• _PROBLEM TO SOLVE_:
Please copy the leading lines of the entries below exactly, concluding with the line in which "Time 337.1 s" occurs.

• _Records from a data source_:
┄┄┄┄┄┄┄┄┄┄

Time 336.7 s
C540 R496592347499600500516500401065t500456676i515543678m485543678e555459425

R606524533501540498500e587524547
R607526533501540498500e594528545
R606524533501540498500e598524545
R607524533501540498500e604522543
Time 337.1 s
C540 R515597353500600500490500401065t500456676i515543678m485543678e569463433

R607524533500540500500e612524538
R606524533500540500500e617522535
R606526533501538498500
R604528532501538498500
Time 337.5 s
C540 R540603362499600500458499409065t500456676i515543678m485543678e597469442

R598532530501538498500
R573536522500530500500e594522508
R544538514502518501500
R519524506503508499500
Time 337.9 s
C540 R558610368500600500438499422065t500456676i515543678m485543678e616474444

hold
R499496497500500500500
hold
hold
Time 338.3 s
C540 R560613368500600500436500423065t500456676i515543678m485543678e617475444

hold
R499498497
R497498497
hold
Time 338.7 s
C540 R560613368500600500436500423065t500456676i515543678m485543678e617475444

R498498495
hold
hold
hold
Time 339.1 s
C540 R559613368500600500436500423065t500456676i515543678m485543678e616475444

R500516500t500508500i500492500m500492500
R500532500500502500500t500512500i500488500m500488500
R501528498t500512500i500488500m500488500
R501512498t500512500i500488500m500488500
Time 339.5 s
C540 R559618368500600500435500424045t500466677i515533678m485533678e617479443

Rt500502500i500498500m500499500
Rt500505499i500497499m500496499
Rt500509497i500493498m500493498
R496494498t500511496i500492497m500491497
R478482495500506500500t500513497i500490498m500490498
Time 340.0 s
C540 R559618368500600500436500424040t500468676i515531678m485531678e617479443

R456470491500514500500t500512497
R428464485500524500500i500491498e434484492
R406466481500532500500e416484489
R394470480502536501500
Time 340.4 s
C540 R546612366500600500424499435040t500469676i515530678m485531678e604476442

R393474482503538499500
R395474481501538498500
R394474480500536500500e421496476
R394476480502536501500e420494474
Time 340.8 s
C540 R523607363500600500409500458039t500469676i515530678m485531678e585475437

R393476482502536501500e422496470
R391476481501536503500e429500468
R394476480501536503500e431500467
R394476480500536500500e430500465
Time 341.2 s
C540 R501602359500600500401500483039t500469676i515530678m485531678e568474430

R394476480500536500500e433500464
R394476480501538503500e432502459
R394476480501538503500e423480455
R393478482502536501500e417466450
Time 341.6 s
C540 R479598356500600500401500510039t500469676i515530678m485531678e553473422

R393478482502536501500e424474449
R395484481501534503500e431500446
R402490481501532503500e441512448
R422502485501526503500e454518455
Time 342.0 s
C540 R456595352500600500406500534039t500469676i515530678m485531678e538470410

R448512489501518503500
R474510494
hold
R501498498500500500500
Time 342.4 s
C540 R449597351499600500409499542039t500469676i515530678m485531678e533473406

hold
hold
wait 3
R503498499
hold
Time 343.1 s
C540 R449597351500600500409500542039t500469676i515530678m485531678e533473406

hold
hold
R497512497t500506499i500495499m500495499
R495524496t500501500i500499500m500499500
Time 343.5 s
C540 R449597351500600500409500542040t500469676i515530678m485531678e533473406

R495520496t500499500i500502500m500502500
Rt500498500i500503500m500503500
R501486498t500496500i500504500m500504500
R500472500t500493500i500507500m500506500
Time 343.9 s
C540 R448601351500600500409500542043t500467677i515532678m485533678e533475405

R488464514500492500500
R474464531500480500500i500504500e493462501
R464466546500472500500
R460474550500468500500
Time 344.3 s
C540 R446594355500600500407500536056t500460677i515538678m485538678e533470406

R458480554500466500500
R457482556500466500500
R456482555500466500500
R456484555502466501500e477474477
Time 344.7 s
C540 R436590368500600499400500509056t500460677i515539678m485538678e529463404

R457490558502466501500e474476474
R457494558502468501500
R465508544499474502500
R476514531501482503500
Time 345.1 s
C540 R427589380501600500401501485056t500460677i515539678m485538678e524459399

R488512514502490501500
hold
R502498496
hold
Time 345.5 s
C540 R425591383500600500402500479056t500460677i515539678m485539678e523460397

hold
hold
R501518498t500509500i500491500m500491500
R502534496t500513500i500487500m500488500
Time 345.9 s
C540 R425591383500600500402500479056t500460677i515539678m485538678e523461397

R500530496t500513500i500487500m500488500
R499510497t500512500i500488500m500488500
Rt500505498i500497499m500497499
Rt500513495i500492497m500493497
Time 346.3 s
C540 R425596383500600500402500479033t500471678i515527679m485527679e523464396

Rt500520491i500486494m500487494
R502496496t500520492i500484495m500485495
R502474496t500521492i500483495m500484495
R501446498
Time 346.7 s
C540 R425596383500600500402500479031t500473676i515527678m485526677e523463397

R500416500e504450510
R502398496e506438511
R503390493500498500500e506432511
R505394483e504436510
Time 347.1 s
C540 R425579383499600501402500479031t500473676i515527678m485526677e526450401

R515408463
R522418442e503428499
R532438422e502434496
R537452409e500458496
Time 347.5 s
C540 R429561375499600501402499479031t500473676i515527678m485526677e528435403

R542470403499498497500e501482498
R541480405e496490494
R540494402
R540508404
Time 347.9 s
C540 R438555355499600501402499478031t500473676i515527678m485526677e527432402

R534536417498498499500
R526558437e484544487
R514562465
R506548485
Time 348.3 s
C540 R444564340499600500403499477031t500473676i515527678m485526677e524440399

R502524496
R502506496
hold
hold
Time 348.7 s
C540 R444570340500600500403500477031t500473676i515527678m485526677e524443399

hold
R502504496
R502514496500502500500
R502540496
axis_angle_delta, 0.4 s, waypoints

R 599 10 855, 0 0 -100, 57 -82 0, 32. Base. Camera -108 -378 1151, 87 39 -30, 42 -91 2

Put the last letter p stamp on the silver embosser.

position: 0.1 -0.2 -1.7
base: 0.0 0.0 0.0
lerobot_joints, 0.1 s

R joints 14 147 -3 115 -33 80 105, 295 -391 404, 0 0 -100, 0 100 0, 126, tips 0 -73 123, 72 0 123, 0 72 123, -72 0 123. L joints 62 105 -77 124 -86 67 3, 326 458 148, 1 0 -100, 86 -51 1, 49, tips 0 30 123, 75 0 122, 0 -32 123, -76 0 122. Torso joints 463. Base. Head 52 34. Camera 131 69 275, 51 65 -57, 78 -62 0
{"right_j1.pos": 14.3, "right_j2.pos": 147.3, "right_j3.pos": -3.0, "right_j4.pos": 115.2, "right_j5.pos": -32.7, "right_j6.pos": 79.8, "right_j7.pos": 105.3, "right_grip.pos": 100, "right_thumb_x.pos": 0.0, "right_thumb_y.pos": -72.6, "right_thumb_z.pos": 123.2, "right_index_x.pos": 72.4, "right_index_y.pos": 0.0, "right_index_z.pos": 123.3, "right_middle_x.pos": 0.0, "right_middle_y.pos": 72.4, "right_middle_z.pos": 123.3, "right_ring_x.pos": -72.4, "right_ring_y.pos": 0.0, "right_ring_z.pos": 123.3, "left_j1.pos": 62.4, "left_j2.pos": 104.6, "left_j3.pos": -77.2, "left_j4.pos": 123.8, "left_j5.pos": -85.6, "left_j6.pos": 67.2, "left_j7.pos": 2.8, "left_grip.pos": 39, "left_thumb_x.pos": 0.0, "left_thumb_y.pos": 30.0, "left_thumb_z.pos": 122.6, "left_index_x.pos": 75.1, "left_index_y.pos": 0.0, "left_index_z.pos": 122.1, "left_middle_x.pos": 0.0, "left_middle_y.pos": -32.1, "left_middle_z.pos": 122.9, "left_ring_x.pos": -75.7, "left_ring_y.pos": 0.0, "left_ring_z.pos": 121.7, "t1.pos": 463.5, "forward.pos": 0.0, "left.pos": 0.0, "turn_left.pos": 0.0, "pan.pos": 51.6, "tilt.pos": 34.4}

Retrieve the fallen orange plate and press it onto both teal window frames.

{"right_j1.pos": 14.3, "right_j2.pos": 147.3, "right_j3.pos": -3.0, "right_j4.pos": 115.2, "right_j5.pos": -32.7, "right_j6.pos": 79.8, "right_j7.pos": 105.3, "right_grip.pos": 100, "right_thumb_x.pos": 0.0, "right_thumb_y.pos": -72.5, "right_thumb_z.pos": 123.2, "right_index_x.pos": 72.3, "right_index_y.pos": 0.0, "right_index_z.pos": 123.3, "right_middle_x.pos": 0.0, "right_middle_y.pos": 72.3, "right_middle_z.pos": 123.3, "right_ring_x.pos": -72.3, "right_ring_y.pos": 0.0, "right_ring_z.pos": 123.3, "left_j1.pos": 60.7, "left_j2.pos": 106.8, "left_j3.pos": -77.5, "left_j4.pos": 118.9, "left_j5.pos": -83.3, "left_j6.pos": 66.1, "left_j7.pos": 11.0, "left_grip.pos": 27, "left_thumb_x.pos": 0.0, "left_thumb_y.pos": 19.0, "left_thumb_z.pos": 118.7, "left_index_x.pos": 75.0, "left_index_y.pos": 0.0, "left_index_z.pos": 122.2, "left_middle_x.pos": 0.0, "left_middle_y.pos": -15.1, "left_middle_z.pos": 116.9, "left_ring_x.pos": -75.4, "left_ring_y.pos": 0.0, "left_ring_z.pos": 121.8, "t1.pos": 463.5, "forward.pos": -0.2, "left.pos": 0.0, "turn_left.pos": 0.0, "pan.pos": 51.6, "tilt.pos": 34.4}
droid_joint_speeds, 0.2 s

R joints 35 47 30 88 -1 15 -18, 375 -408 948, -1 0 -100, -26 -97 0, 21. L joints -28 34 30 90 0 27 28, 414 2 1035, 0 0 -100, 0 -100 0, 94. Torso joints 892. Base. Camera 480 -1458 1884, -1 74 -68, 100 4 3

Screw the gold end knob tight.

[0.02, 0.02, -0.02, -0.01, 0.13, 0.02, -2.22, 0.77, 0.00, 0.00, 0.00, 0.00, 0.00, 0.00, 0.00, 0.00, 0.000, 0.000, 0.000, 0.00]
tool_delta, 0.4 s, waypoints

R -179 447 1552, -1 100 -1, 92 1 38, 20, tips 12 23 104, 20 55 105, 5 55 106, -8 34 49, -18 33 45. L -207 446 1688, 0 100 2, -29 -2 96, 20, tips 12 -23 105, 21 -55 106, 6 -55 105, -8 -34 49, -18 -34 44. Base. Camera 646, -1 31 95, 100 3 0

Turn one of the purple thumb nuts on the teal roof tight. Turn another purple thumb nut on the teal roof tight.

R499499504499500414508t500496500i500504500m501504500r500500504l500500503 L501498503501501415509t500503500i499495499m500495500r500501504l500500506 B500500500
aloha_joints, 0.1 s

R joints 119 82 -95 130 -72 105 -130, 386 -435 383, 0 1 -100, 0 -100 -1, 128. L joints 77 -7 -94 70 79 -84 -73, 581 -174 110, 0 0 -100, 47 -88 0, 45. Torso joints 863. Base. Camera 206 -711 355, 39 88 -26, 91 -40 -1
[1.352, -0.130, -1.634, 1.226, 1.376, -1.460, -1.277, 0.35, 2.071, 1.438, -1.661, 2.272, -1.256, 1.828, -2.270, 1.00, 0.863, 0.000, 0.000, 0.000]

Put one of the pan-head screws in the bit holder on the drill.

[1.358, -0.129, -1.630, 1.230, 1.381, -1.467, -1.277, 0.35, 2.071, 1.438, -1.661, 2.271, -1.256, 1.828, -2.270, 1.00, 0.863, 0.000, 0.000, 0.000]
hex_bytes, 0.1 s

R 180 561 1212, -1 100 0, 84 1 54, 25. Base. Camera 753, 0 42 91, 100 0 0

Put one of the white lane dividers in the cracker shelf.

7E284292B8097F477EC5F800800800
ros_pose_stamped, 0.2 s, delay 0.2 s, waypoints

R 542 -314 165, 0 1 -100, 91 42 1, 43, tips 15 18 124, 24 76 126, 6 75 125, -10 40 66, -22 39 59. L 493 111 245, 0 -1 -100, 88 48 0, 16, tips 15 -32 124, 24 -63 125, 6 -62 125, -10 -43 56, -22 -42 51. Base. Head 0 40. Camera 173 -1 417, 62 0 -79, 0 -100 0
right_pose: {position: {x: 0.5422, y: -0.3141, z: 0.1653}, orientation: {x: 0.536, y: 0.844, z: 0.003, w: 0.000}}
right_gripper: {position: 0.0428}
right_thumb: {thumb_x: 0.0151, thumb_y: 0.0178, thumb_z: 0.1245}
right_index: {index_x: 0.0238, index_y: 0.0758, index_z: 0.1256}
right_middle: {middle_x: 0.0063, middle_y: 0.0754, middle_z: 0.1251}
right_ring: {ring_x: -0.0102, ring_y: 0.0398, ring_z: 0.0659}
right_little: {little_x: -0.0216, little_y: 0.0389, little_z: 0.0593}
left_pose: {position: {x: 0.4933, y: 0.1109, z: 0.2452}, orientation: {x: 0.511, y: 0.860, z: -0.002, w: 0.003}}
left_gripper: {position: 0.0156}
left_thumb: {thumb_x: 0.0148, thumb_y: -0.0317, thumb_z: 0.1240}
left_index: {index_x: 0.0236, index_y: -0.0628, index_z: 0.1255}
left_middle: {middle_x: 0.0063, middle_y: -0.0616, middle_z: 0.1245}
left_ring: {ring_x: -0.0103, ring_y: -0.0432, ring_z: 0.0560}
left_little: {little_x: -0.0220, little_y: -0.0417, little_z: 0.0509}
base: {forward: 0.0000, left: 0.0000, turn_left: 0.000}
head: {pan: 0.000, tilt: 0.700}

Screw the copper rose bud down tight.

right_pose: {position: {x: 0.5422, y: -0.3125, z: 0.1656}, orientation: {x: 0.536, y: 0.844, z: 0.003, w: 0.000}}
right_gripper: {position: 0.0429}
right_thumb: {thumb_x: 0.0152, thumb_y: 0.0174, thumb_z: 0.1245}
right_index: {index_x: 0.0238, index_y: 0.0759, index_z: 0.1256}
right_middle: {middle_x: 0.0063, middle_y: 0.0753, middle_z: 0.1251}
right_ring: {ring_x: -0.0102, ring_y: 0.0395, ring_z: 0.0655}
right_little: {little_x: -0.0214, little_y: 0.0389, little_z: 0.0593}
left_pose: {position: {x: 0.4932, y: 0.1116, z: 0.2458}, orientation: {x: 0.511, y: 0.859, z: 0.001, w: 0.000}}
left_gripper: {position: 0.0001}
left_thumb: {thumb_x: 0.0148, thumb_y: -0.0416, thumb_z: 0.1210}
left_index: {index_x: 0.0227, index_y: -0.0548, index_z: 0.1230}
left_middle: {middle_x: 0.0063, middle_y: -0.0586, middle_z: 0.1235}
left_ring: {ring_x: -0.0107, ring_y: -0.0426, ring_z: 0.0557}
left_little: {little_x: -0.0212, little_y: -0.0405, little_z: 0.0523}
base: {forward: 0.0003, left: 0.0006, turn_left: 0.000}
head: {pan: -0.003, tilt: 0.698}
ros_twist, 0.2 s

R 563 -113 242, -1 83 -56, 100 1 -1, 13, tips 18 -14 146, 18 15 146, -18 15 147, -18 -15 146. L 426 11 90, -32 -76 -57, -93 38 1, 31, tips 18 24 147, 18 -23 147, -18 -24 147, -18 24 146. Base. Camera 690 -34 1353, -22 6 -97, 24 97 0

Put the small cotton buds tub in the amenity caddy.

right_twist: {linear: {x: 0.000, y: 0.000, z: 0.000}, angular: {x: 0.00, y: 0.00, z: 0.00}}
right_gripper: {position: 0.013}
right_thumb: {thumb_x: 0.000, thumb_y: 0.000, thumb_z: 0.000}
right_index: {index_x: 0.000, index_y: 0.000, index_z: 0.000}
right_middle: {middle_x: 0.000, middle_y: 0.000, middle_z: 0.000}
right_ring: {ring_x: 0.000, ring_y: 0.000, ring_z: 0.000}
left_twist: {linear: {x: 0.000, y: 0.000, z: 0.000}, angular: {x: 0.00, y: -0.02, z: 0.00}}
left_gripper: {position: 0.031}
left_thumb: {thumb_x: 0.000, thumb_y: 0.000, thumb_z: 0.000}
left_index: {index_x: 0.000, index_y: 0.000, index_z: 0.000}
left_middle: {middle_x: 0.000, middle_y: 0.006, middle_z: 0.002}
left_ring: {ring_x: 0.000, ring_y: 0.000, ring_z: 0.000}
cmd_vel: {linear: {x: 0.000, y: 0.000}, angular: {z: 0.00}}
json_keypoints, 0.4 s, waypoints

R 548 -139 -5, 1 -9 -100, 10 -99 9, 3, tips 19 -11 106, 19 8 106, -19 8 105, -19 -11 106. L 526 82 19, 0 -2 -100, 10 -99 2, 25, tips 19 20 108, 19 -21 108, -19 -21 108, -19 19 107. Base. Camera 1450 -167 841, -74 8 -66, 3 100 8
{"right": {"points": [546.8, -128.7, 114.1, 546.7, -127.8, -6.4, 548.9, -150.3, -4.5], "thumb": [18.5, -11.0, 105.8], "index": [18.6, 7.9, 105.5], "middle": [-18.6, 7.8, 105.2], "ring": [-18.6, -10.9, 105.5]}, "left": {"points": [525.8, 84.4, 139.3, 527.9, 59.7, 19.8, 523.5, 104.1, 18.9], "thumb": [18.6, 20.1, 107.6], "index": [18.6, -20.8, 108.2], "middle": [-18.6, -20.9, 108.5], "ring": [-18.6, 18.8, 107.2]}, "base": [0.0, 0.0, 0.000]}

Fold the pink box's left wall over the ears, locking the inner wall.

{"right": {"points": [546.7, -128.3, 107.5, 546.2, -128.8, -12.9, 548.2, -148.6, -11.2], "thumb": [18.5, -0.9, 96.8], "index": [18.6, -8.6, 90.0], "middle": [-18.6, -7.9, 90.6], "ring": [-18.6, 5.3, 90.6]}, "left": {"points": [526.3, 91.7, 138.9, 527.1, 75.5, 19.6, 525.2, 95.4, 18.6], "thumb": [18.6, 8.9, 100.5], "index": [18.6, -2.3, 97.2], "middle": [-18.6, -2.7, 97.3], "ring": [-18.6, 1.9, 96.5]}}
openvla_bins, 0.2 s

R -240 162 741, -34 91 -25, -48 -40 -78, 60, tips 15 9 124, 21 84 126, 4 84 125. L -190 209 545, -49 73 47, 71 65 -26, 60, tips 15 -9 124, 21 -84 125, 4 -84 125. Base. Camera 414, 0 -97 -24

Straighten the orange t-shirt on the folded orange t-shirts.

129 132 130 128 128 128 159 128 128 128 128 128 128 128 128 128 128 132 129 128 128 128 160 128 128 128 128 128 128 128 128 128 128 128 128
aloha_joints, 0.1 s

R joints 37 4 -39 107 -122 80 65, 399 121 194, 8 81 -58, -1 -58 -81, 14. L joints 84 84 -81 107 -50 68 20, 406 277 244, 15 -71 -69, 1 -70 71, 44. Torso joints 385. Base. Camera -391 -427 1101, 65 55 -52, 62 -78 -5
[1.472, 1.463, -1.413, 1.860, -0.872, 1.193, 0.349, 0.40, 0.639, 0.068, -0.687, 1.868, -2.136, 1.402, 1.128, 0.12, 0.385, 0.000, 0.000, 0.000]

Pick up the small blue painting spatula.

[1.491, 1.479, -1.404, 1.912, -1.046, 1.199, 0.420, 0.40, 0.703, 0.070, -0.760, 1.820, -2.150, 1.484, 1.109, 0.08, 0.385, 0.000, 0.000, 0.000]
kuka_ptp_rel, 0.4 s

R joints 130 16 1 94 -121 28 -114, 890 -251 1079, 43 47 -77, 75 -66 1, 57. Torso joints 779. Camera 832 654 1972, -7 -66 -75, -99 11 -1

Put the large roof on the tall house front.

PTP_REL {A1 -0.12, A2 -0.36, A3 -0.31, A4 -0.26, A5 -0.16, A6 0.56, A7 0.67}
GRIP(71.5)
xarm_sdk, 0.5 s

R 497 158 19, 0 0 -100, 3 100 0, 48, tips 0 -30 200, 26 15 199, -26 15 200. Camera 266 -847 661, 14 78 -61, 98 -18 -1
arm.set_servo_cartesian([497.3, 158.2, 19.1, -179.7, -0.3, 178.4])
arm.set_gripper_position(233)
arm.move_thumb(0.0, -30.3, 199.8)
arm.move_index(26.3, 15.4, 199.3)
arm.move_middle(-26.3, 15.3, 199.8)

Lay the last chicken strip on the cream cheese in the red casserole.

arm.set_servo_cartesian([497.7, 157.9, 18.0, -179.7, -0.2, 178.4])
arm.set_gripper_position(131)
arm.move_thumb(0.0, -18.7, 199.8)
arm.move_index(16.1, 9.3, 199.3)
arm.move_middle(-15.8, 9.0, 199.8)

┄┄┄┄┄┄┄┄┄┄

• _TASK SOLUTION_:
Time 336.7 s
C540 R496592347499600500516500401065t500456676i515543678m485543678e555459425

R606524533501540498500e587524547
R607526533501540498500e594528545
R606524533501540498500e598524545
R607524533501540498500e604522543
Time 337.1 s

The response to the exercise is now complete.